You could make it so the summoned critter acts after the summoner on the first round, but the summoner doesn't have time to give it any commands--in effect it just shows up and if something attacks it that round, it fights back. I think this fits that fact that most of the in-combat summoning is for things like a bunch of animals, sprites, or mephitis; it will take a bit just to see where they all ended up (not to mention what you actually got from the spell).
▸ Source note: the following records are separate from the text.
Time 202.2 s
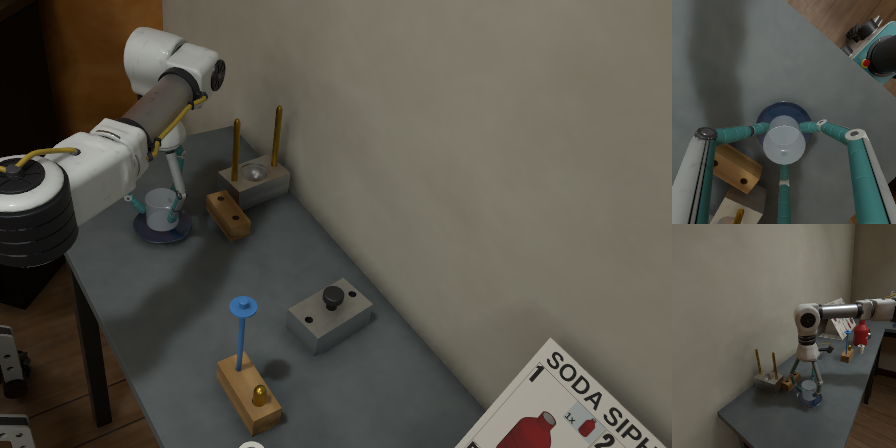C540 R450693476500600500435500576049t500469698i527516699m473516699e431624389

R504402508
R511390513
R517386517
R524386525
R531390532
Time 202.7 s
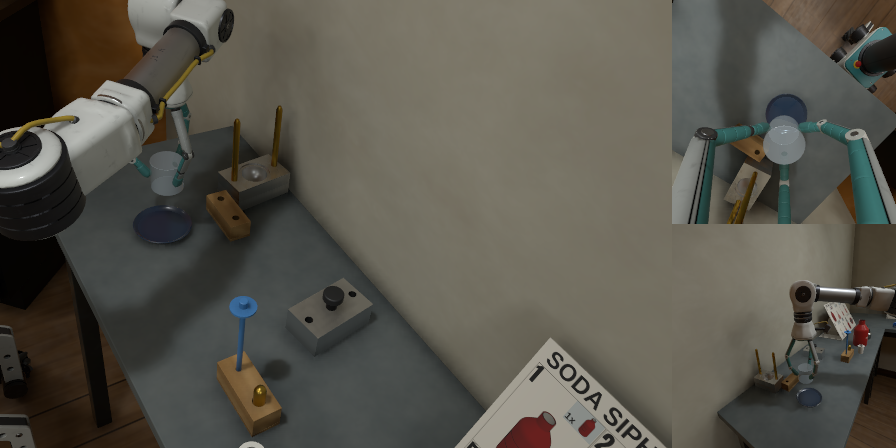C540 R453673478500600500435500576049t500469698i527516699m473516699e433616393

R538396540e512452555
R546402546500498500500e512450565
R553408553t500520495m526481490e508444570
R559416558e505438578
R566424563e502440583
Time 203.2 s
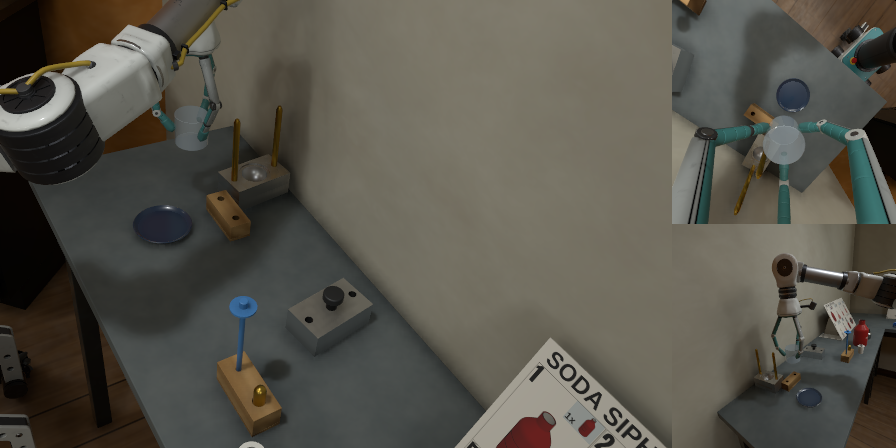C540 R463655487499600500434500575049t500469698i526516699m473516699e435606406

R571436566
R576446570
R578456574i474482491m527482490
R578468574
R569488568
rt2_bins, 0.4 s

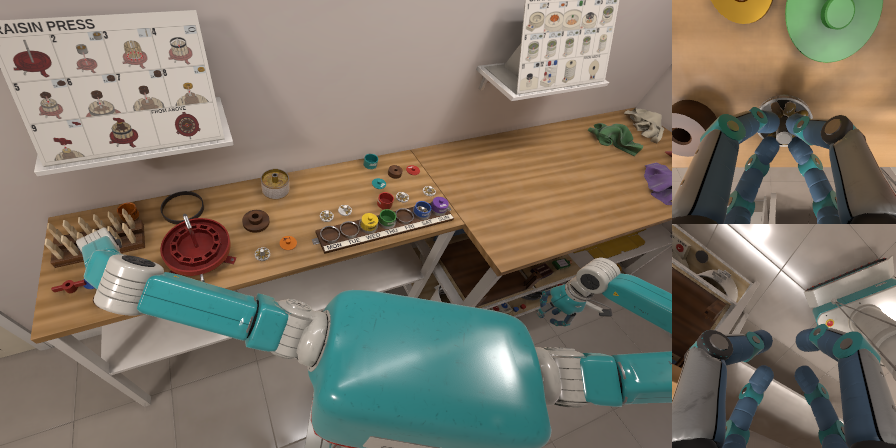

I think it would be pretty rare that you would just happen to finish one of the longer summoning spells just as combat began.
 

I prefer to keep the rule as listed in the PHB, having summoned creatures (and familiars, and pets, and anyone else) roll their separate initiative.
While it does slow things down a little to add an extra turn into the order, keep in mind that Beastmaster Rangers have the special ability for their animal companion to act on the same turn as the ranger.
So if you allow this for everyone, you actually give everyone something for free that Rangers get special, which I think that takes something special away from them. Rangers have enough problems as it is, let them have their coordinated initiative attacks.

Its actually pretty powerful to coordinate several attacks all on the same turn with your characters, and requiring separate initiatives helps smooth it out a little.
 

In my game, if the summons is successful the creature waits to be given an order or task. If the summons fails and the creature still appears it is free to do whatever it wishes to do.